Pues ya les digo, bajamos de Petlalcingo, sólo tio-Lajú y yo. Era de noche. Veníamos retrasados y cansados por el viaje tan largo e infructuoso, pero decidimos caminar de una vez hasta Yucundaí; calculamos llegar después de la media noche. Había una luna menguante y ésta podía alumbrarnos un poco el camino.

No sabíamos que alguien nos vigilaba. Nosotros, ignorantes y tal vez tontos, comenzamos a caminar. Luego de tres horas, en las que casi no pronunciamos palabra, llegamos a la falda de este Cerro de Yucundaí, al cruce del camino que sube a Yolotepec. Veníamos ensimismados, con ardientes deseos de llegar pronto a nuestra casa, cuando de pronto, nos estremeció un grito:

-¡Párense hijos de la chingada! ¡Y váyanse despidiendo, porque hasta aquí se les acabó lo valiente!

Pude contar que eran seis los que nos rodearon. Venían con la cara embozada y sólo pude reconocer la voz de un hijo de tio-Benito, el ex presidente municipal. Estaban muy ardidos porque, siendo las autoridades cuando asesinaron a tio-León, se sentían seguros de que nadie les haría nada; pero, con la ayuda del Ministerio Público de Oaxaca, metimos a la cárcel a diez de ellos, sentenciándolos a 15 años de prisión. Por eso sus familiares ardían en deseos de venganza.

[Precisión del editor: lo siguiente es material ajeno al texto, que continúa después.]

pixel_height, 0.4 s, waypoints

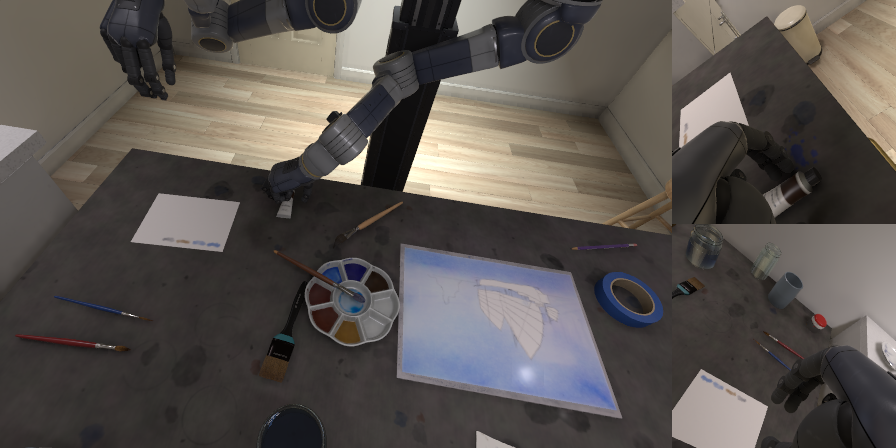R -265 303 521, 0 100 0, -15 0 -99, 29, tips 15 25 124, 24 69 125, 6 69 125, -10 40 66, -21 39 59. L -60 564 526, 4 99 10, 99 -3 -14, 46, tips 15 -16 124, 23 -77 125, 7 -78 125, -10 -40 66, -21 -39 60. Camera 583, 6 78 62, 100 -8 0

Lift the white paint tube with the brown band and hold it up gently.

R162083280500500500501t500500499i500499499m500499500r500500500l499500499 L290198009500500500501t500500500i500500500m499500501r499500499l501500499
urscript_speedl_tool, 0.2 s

Sus armas brillaron a la luz débil de la luna. Mi pensamiento corrió hacía ti, madre. Te vi con tanta fuerza que pude sentir en mi rostro las caricias de tus cabellos sedosos, respiré tu aliento florido, bajo el brillo relampagueante de tus ojos. Y te vi sonreír… los sentimientos de culpa atenazaron mi conciencia, mientras oía el clamor de mis demonios interiores: “¡Todo fue un fracaso! ¡Tu vida no sirvió de nada! ¡Igual que el sacrificio inútil de tus cuatro hijos! ¡Dejas abandonado al amor de tu vida y se queda tu pueblo desgarrado!”. Sentí que esos demonios me arrastraban hasta una larga fila de gente: me vi atrás de Porfirio, de tio-León y de tantos otros, los perdedores de este mundo… Luego oí unos disparos y un grito fulminó mis oídos por última vez:

-¡Les cortan la cabeza y los entierran más arriba, en el cerro!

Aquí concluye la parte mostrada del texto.